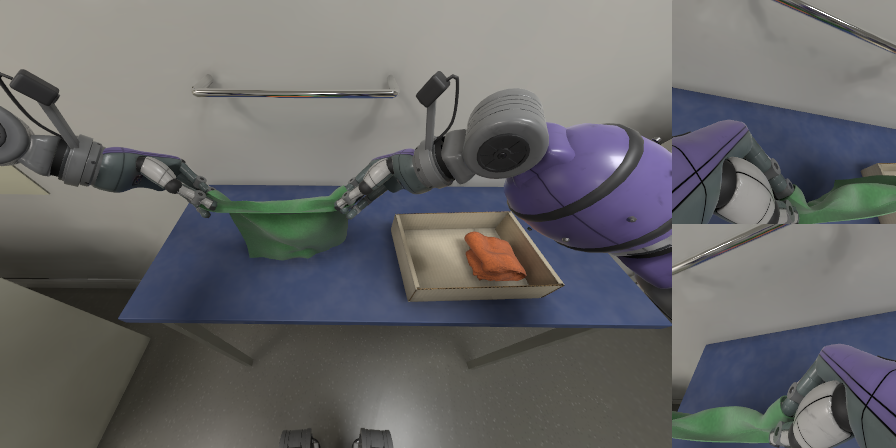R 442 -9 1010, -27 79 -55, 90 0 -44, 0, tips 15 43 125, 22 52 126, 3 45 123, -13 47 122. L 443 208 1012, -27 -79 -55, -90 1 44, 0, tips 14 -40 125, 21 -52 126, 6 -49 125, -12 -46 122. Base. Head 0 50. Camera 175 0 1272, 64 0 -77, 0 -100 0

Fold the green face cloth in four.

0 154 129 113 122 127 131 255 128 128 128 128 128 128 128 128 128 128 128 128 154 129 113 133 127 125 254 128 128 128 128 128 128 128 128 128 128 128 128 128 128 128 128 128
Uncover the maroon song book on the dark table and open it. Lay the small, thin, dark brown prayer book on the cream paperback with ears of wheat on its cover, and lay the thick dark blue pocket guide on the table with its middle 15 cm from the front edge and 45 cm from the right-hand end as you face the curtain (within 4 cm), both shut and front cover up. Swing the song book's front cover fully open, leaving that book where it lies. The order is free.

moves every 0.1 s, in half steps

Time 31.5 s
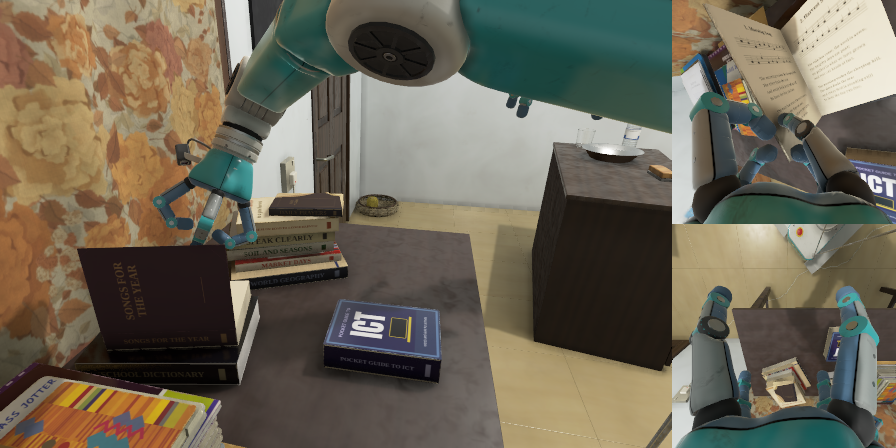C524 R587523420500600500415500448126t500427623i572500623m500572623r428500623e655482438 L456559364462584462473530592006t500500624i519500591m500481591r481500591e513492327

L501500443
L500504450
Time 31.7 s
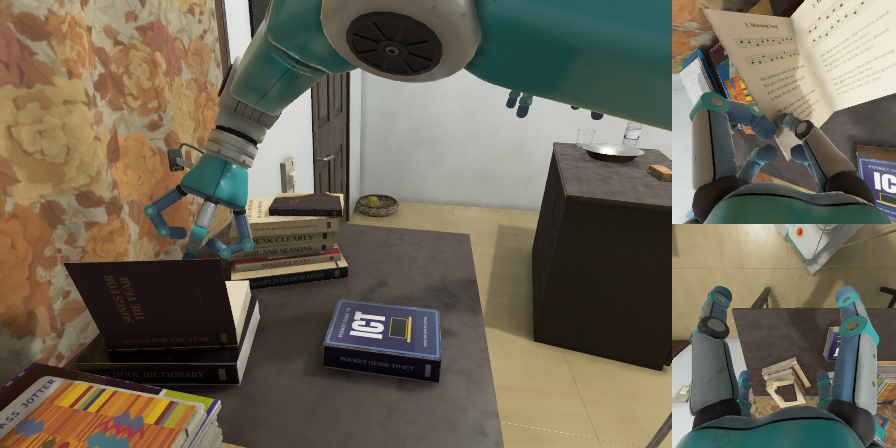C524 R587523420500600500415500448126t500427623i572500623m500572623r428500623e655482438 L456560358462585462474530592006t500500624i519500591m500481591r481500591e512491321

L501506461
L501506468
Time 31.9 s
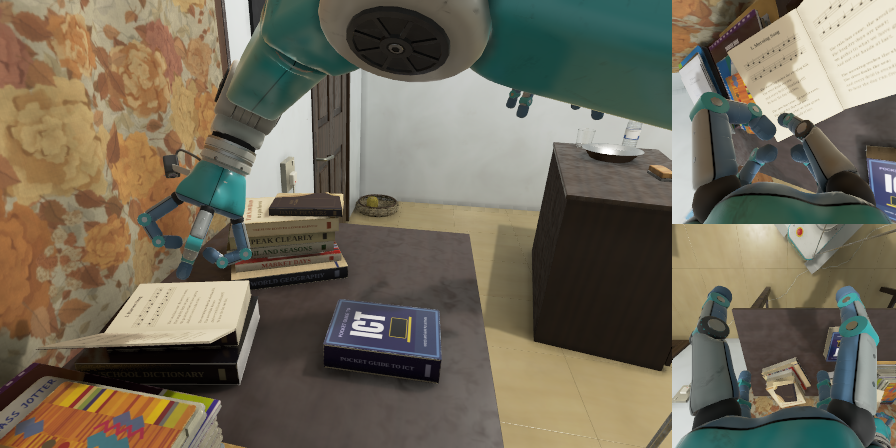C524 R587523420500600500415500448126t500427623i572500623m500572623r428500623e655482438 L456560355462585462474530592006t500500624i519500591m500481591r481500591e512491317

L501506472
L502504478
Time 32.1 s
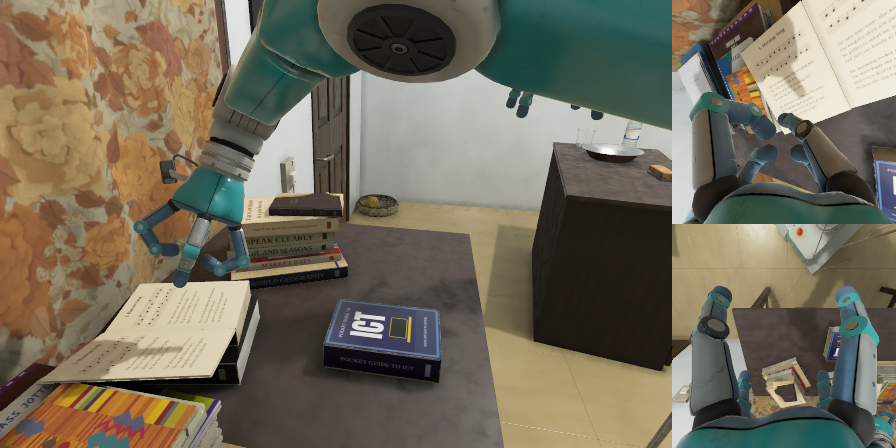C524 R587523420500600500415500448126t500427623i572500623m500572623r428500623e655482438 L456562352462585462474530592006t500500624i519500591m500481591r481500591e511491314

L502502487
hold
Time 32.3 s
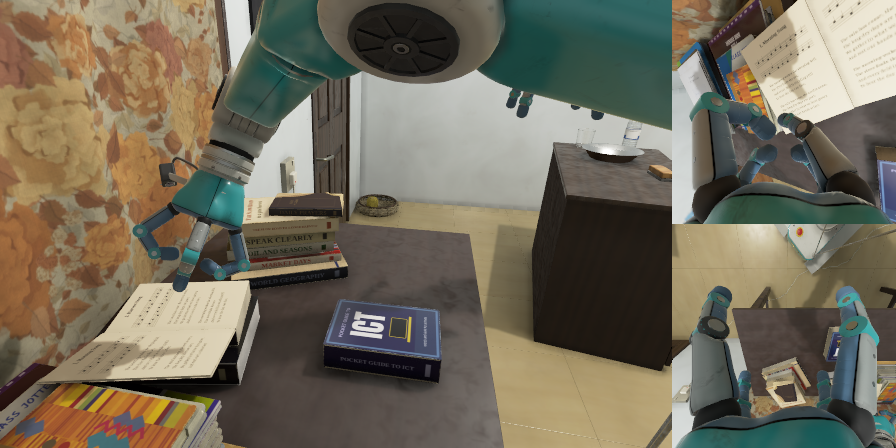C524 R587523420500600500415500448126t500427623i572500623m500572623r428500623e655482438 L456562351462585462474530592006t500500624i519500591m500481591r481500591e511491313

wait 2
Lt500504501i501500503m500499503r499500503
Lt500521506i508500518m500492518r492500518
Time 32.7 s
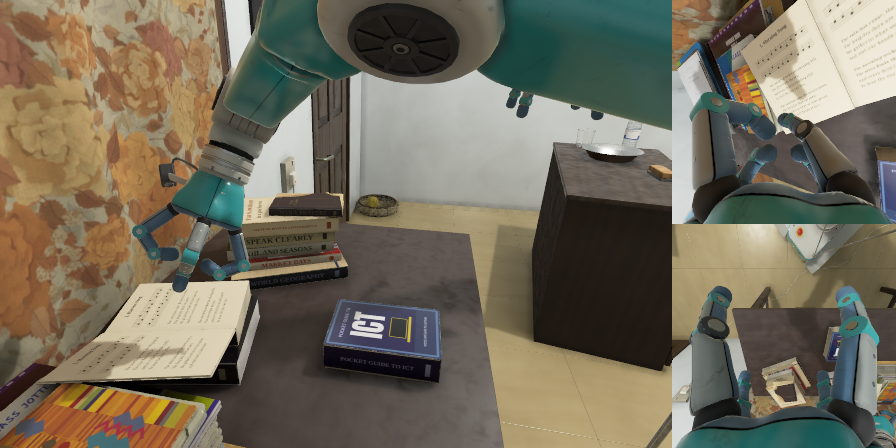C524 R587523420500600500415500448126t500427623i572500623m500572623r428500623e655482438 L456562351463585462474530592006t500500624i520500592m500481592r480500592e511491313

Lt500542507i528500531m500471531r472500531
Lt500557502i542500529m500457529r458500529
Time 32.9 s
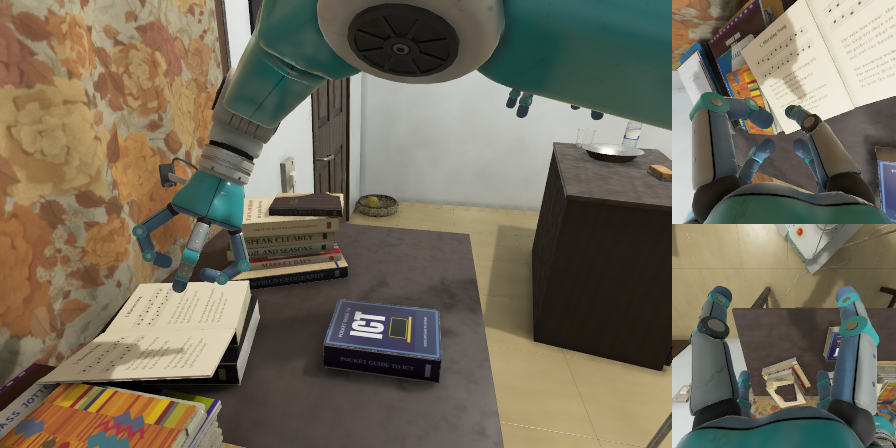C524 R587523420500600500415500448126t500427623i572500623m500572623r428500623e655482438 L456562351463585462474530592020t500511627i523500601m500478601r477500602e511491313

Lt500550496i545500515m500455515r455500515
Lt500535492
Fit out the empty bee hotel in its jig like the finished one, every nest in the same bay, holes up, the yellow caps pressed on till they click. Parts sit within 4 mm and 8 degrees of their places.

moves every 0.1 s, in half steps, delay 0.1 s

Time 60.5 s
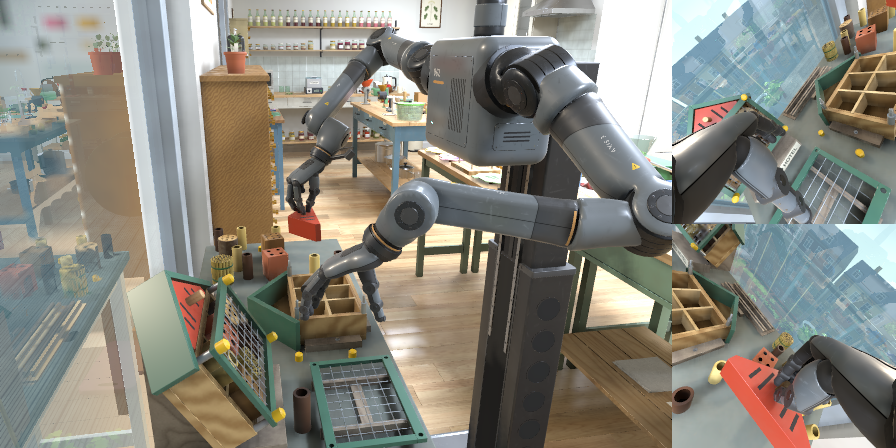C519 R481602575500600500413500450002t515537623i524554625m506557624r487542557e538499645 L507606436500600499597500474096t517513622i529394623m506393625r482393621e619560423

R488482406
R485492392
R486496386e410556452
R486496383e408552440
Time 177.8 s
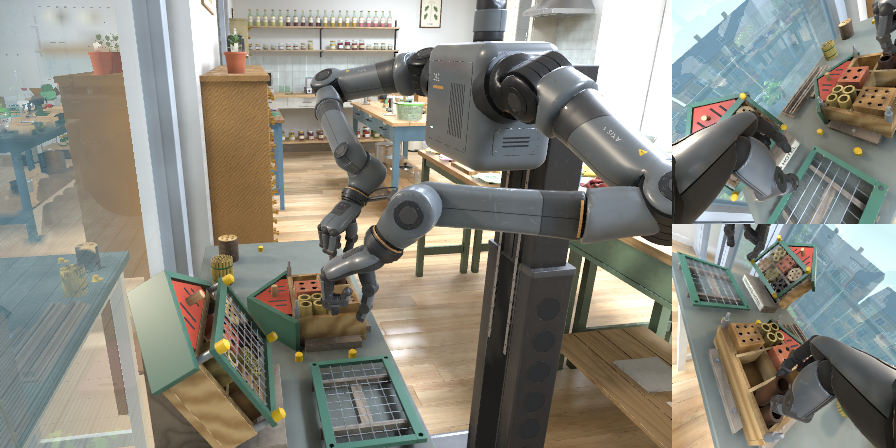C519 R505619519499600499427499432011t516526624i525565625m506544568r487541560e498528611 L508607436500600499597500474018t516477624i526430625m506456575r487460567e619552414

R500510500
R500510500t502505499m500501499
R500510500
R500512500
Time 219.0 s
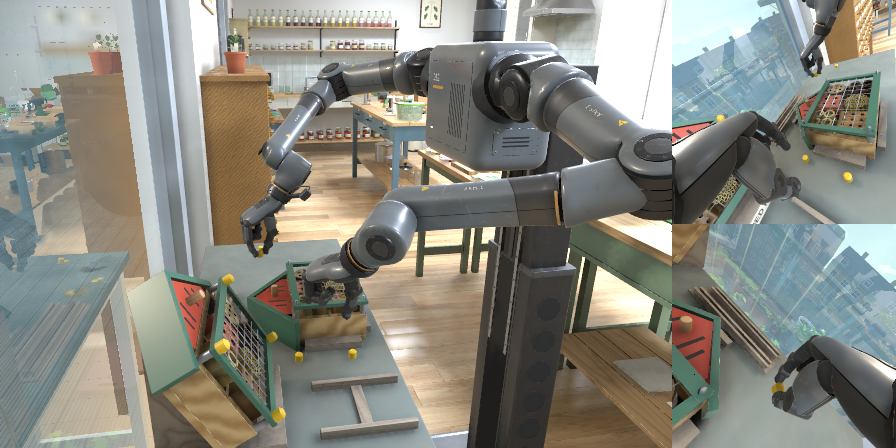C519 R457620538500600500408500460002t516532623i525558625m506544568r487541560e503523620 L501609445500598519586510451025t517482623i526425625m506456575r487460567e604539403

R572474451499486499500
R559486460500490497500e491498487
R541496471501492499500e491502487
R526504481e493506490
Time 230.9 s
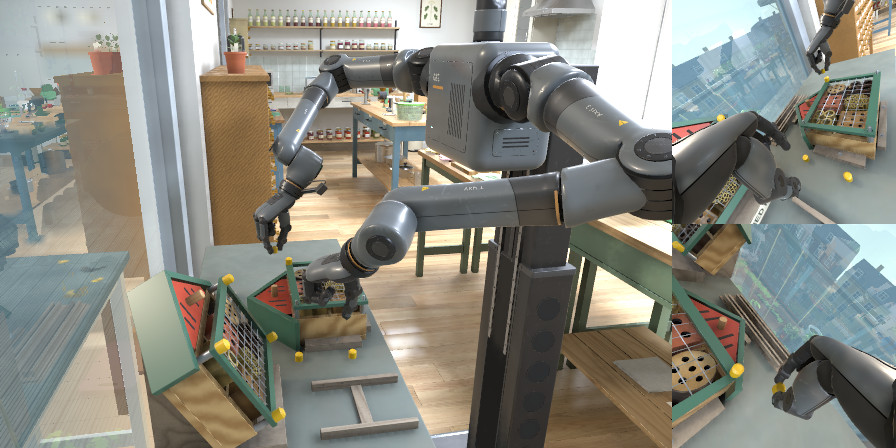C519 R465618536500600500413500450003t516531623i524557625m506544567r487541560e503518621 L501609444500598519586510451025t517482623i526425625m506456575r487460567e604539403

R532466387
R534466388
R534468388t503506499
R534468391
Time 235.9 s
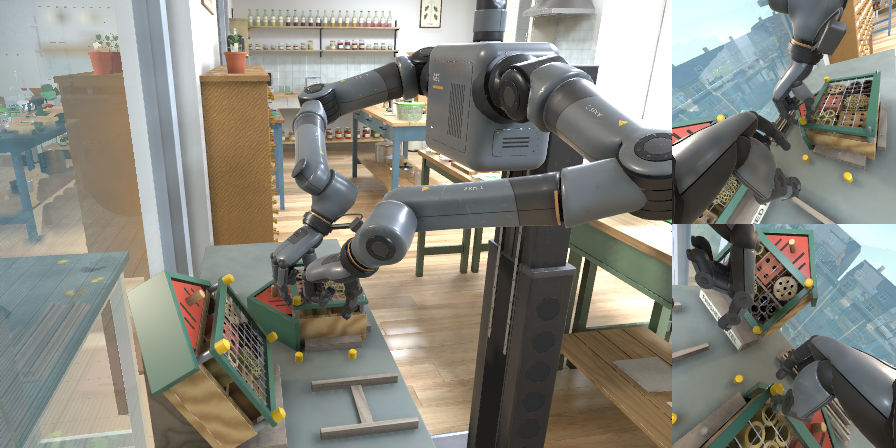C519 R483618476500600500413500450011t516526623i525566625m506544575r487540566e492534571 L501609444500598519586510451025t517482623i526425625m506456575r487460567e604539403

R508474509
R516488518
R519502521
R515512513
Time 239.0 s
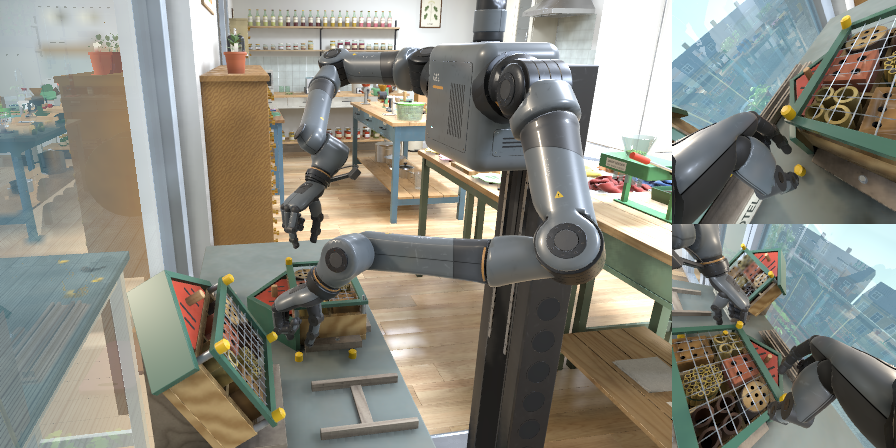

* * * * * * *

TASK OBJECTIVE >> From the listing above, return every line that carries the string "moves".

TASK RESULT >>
moves every 0.1 s, in half steps
moves every 0.1 s, in half steps, delay 0.1 s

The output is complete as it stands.